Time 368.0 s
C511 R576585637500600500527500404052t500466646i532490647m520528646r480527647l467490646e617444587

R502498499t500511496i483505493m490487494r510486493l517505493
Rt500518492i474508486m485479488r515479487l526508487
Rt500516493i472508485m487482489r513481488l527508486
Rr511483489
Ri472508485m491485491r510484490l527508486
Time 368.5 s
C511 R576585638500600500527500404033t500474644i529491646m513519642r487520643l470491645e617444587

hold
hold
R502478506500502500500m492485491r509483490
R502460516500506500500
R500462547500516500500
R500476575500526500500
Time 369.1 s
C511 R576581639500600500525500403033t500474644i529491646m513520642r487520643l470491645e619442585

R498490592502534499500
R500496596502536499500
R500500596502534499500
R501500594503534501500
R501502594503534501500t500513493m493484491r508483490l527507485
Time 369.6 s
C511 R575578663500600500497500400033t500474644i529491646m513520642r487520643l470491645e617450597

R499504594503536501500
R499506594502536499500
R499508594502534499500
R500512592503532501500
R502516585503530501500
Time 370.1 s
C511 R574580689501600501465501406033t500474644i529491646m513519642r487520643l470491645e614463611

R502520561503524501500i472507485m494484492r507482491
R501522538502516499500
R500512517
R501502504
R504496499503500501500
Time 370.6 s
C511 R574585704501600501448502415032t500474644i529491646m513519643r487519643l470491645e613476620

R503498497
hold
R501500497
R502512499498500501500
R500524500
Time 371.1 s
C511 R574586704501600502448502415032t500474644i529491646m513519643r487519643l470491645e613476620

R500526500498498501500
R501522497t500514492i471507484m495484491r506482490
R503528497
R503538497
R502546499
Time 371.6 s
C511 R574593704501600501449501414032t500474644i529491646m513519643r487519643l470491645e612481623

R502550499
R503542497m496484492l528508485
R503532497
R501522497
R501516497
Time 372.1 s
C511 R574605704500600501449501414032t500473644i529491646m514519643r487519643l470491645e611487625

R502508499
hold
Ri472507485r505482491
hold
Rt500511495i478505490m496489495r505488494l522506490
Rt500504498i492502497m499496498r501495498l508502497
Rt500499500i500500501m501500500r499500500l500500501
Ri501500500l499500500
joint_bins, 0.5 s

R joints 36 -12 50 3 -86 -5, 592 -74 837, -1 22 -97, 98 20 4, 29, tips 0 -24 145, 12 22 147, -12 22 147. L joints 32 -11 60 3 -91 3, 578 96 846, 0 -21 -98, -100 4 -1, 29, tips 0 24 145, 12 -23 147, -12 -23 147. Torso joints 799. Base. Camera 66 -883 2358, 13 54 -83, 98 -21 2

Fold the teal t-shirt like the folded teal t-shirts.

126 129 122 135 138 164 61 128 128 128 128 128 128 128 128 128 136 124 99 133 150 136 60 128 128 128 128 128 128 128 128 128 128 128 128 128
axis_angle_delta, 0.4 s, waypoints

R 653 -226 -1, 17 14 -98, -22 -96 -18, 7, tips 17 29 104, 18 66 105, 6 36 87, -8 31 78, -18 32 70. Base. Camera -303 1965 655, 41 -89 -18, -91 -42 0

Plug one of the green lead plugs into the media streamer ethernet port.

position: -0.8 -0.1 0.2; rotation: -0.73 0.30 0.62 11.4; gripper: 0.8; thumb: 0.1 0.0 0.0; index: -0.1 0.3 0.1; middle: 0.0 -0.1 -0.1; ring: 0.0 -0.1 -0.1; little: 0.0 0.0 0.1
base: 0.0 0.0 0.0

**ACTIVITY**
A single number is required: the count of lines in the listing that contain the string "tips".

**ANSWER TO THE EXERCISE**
2